The Democrats are so fired up, you could call them the new Moral Majority. This time, however, the emphasis is as much on the majority as on the morality as they try to frame a message in terms of broadly shared values that don't alarm members of minority religions or secular voters. It has become an article of faith among party leaders that it was sheer strategic stupidity to cede the values debate to Republicans for so long; that most people want to reduce abortion but not criminalize it, protect the earth instead of the auto industry, raise up the least among us; and that a lot of voters care as much about the candidates' principles as about their policies. "What we're seeing," says strategist Mike McCurry, "is a Great Awakening in the Democratic Party."

The revival comes at a time when the entire religious-political landscape is changing shape. A new generation of evangelical leaders is rejecting old labels; now an alliance of religious activists that runs from the crunchy left across to the National Association of Evangelicals has called for action to address global warming, citing the biblical imperative of caring for creation. Mainline, evangelical and Roman Catholic organizations have united to push for immigration reform.
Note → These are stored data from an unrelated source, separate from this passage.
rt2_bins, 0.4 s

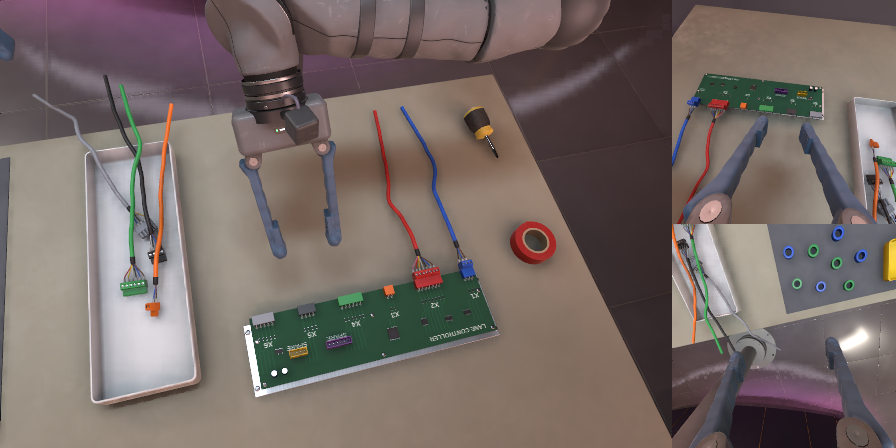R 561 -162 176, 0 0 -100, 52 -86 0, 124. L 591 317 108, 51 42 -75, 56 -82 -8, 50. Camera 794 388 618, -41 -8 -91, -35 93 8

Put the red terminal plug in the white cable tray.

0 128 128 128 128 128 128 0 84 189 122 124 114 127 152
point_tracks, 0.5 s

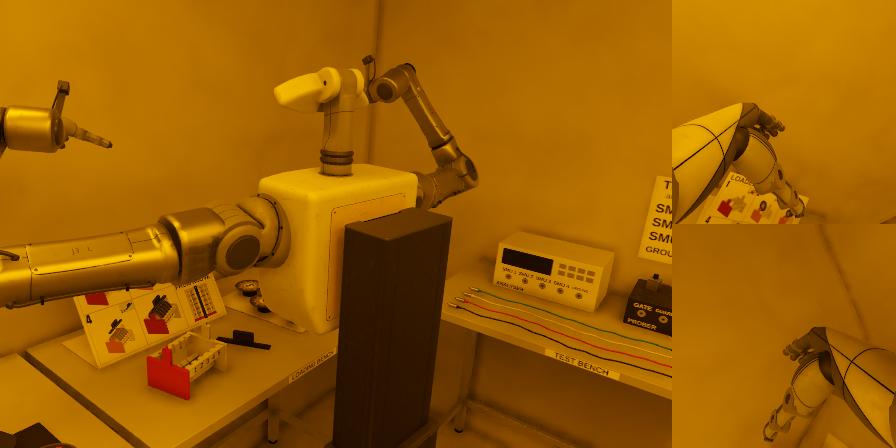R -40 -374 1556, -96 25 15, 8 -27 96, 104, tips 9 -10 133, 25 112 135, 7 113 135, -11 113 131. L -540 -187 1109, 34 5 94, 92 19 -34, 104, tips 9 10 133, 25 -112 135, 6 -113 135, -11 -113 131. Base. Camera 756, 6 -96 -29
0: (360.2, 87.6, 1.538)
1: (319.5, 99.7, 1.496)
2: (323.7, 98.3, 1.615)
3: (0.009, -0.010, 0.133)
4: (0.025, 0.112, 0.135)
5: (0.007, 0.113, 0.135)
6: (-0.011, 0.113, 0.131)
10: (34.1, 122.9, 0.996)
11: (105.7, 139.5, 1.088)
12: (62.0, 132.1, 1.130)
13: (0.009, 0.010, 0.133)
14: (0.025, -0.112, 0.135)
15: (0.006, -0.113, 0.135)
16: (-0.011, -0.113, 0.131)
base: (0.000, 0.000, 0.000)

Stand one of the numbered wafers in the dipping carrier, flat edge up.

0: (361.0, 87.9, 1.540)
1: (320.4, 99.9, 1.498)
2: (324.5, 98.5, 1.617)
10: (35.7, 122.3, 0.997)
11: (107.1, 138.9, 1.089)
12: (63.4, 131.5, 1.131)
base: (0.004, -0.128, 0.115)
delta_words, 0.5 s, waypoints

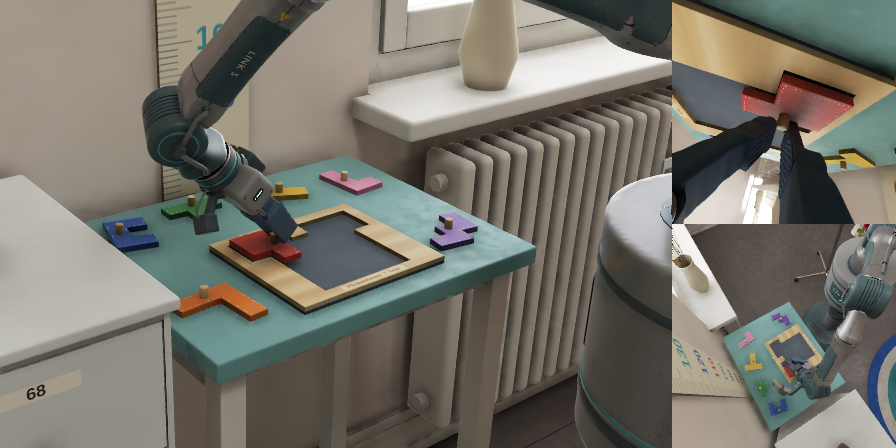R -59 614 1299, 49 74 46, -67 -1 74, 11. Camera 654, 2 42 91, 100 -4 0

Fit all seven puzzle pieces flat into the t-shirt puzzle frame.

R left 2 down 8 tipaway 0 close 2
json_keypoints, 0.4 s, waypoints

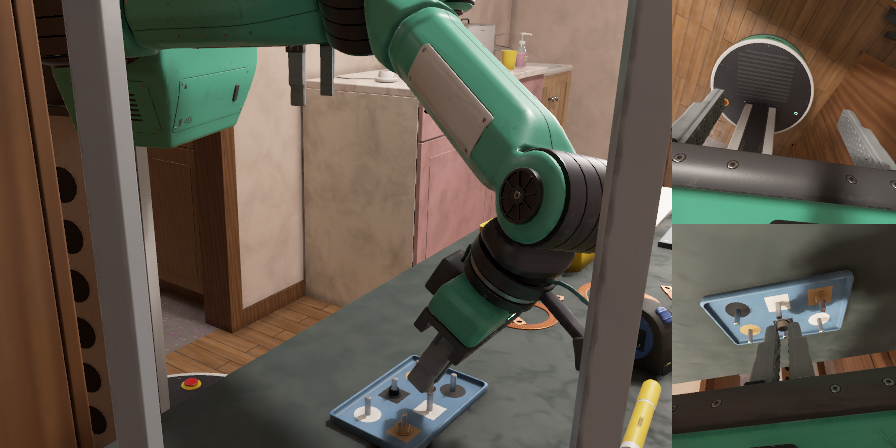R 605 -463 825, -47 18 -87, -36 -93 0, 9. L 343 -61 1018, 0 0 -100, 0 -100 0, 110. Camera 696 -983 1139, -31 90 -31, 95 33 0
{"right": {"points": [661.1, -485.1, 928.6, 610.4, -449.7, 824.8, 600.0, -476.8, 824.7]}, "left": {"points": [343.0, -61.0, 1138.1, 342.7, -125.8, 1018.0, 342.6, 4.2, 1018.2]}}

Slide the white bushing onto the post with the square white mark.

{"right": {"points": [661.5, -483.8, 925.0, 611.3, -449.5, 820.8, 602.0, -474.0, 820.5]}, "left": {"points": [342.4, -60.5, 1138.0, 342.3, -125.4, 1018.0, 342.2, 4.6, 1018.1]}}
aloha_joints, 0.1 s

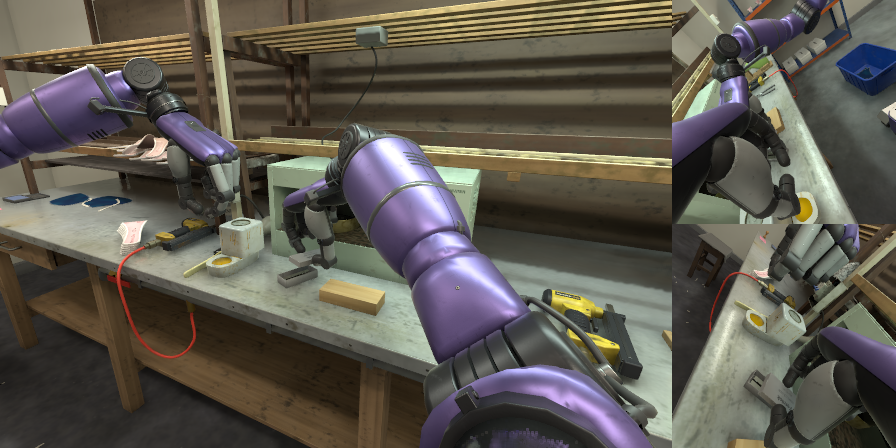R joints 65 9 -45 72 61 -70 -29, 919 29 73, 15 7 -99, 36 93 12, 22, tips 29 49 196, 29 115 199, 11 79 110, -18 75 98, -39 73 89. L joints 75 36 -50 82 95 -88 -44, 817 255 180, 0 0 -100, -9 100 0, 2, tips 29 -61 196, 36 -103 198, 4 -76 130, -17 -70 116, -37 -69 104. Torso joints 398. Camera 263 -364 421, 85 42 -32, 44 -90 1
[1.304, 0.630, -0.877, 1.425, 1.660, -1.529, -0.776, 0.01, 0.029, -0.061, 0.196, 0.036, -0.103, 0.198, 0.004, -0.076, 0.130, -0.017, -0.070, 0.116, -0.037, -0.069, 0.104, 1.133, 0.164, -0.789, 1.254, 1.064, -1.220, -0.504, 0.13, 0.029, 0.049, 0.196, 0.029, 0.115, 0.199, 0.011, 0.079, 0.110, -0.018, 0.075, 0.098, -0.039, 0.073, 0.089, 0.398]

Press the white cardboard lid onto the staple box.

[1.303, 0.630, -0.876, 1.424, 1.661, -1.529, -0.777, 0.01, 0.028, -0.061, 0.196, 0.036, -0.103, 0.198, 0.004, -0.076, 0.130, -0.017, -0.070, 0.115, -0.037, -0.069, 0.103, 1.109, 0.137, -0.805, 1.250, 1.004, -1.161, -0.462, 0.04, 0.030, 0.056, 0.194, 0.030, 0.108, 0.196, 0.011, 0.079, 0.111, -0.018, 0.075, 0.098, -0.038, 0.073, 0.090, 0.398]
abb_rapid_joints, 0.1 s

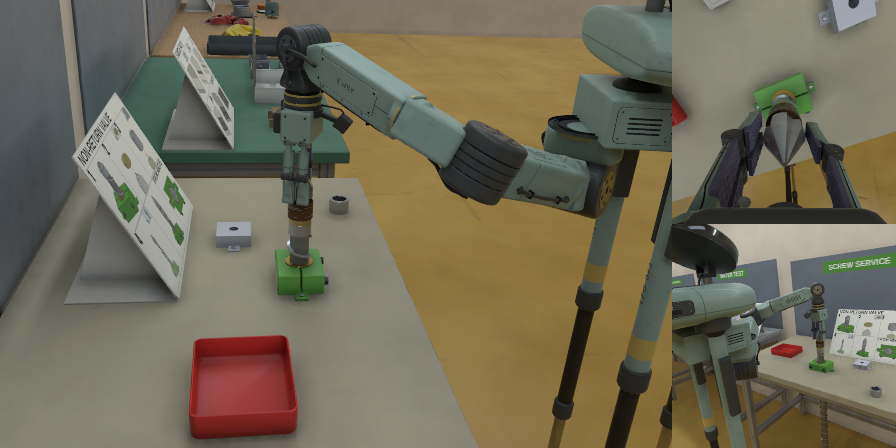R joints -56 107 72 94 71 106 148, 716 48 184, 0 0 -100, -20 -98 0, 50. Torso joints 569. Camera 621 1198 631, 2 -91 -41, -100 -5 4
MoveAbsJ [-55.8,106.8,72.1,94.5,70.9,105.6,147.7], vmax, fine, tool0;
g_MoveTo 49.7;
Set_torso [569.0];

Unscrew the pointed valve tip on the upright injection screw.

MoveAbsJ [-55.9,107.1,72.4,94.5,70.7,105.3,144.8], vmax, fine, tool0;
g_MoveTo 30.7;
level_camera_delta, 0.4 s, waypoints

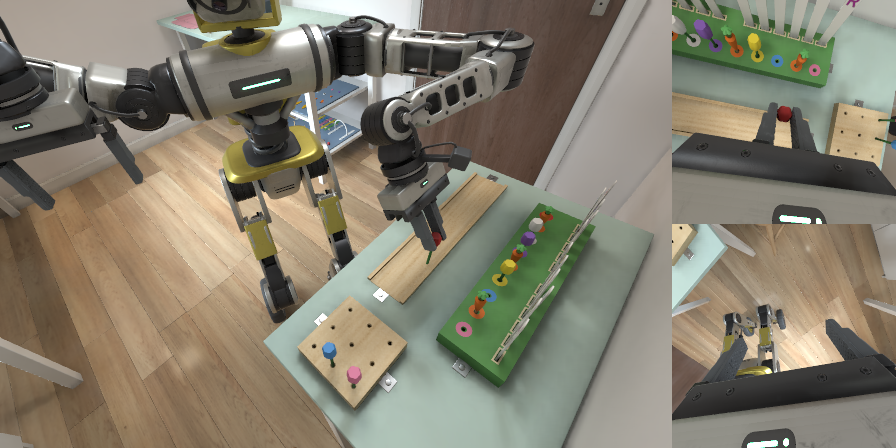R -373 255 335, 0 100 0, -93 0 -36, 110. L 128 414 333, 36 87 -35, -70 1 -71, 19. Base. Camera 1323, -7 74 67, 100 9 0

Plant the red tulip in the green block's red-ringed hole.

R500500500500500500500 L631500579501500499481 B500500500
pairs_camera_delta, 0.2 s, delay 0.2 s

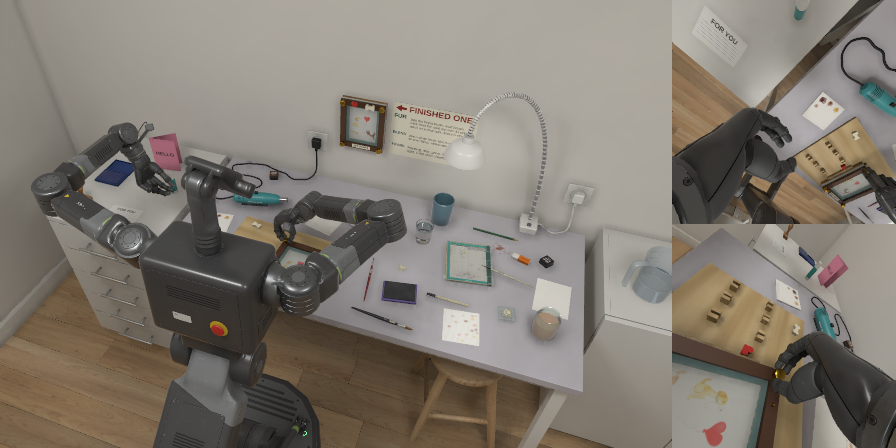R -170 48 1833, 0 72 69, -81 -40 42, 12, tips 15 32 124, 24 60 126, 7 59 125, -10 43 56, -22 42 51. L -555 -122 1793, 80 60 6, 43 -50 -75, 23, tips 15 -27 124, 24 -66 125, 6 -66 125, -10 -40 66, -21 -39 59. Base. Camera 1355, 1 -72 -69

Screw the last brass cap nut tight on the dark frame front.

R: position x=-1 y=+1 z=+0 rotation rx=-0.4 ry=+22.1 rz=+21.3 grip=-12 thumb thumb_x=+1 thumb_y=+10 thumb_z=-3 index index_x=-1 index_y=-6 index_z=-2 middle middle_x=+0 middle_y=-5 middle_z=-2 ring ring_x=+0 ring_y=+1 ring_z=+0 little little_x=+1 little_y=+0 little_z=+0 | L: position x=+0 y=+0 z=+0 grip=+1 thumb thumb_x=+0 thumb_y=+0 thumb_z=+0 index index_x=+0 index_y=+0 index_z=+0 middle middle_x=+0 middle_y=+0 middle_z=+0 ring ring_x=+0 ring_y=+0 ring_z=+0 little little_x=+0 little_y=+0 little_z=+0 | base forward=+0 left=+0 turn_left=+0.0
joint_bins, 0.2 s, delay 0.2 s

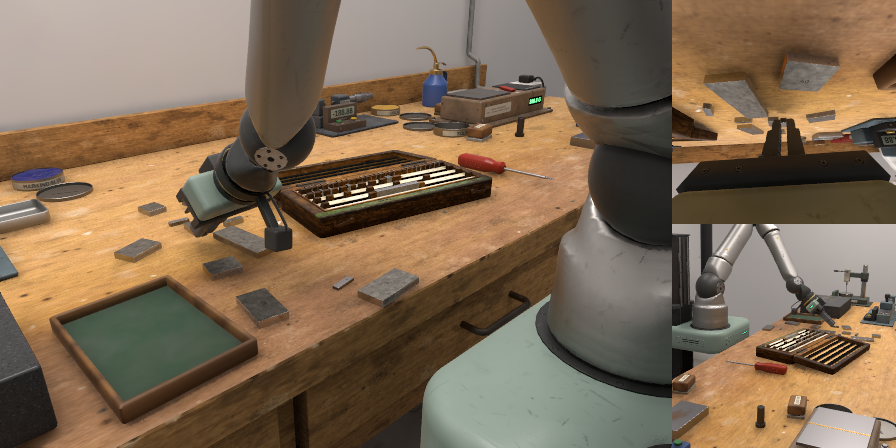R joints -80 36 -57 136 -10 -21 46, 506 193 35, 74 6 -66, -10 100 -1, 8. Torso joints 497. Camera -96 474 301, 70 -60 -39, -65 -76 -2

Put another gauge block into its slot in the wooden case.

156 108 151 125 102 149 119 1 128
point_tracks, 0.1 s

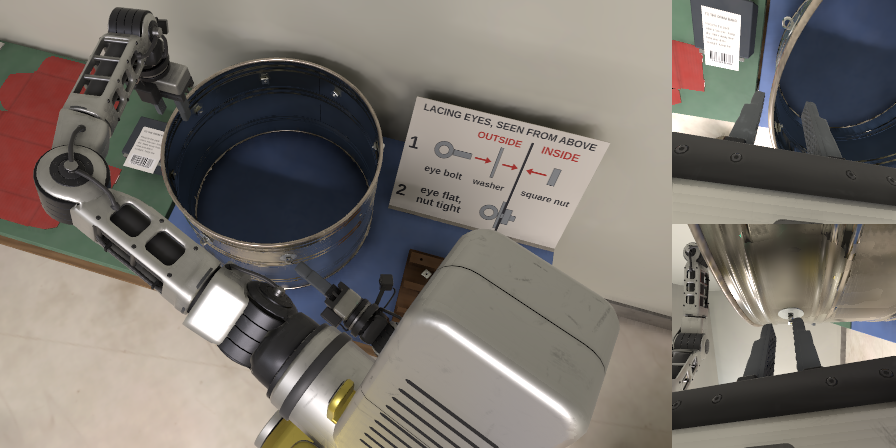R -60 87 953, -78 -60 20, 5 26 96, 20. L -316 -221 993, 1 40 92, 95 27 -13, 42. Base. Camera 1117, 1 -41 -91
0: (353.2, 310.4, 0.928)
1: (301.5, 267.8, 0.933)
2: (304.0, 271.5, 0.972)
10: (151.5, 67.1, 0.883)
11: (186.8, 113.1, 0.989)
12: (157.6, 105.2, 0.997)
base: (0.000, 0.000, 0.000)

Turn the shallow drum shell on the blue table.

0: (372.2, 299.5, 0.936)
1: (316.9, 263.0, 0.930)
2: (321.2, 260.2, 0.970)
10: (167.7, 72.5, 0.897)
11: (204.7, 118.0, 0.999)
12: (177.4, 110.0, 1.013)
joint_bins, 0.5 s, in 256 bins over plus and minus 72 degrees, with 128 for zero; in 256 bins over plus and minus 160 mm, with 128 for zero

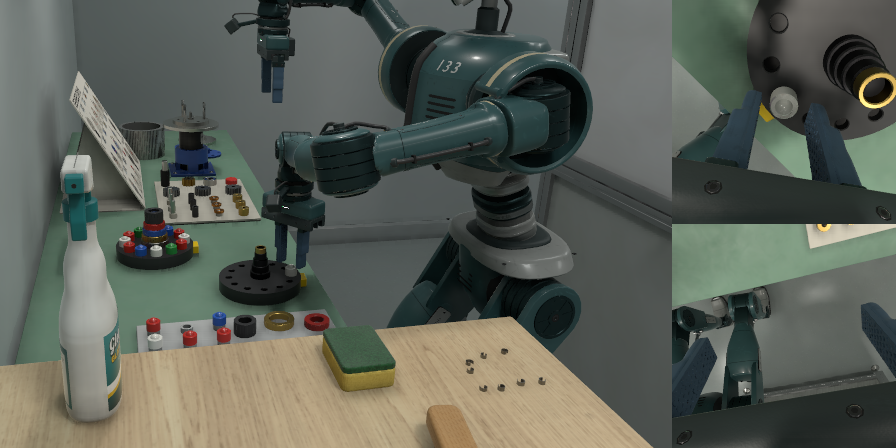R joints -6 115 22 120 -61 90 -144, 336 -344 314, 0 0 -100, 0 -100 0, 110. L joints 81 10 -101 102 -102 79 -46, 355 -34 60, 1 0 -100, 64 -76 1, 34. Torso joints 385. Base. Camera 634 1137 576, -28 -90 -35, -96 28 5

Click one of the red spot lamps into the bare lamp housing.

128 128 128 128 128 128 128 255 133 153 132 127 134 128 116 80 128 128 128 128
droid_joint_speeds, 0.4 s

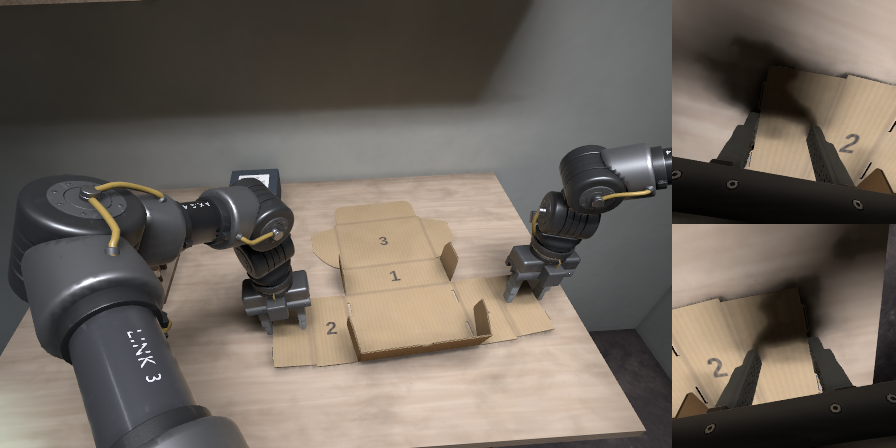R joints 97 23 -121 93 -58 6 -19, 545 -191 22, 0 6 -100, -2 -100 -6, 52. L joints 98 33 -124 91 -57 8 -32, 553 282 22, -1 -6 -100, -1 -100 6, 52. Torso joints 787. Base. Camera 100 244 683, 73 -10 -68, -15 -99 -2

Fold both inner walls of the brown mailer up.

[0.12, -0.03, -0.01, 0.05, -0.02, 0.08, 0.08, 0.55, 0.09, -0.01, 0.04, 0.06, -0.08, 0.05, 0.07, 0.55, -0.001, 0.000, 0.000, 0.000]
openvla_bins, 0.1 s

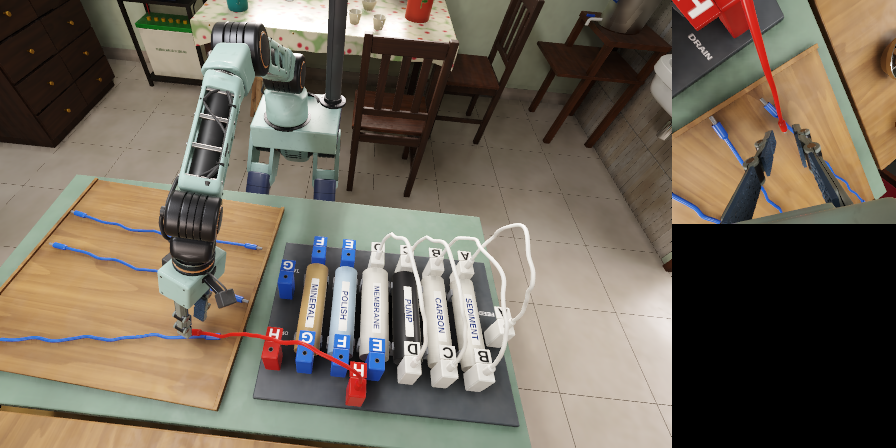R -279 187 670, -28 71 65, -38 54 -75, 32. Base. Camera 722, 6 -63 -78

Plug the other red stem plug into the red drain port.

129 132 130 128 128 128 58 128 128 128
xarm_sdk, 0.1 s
The possibility that there is common ground to be colonized by those willing to look for it offers a tantalizing prospect of alliances to come, but only if Democrats can overcome concerns within their party. "One-third gets it," says a Democratic values pioneer, talking about the rank and file. "A second third understands that this can help us win. And another third is positively terrified."

EVANGELICALS IN MOTION

THE DEMOCRATS' COURTSHIP OF RELIGIOUS voters exploits a rare Republican predicament: disillusioned with Bush's stewardship and serial scandals, many religious conservatives see a field in which their preferred candidates can't win, and those who can win include, for now, a politically elastic Mormon; the twice-divorced, pro-choice, gay-friendly former New York City mayor; and a maverick who called conservative religious leaders "agents of intolerance" the last time he ran. "I think that this emerging change in mind-set, at least within significant segments of the Democratic Party, could pay tremendous dividends if the Republicans are foolish enough to nominate Rudy Giuliani," says Richard Land, the Southern Baptist Convention's political guru. While a Mitt Romney nomination might suppress evangelical turnout, he says, as long as there is a basic difference over abortion, socially conservative voters will pick the pro-life candidate. "But if you take the abortion issue off the table," Land predicts, "then a lot of these other issues get oxygen they aren't getting now, such as the environment and social justice and racial reconciliation, all of which Evangelicals care about."

The best handicapper of the religious vote is political scientist John C. Green, senior fellow at the Pew Forum on Religion and Public Life, who has studied the voting habits of the country's 55 million Evangelicals. The most conservative white Protestants, he says, are all but off-limits to the Democrats. But then there are more than 22 million voters he calls "freestyle Evangelicals," worried about not only their eternal souls but also their kids' schools, their car's fuel efficiency and the crisis in Darfur. In the past, those voters may have leaned Republican in part because the GOP has been far smarter about presenting itself as friendly to people of faith while painting the Democrats as a bunch of sneering, secular coastal élites.

But the Republican lock on Evangelicals may be breaking. The percentage of white Evangelicals who self-identify as Republicans has declined from roughly 50% in 2004 to about 44% this past February, according to Green. Now the number is closer to 40% as more Evangelicals choose to label themselves independents. "There is a loosening of the Republican coalition, particularly among people under 30," Green says, "but it is not yet a movement toward the Democrats. It is a small but real change."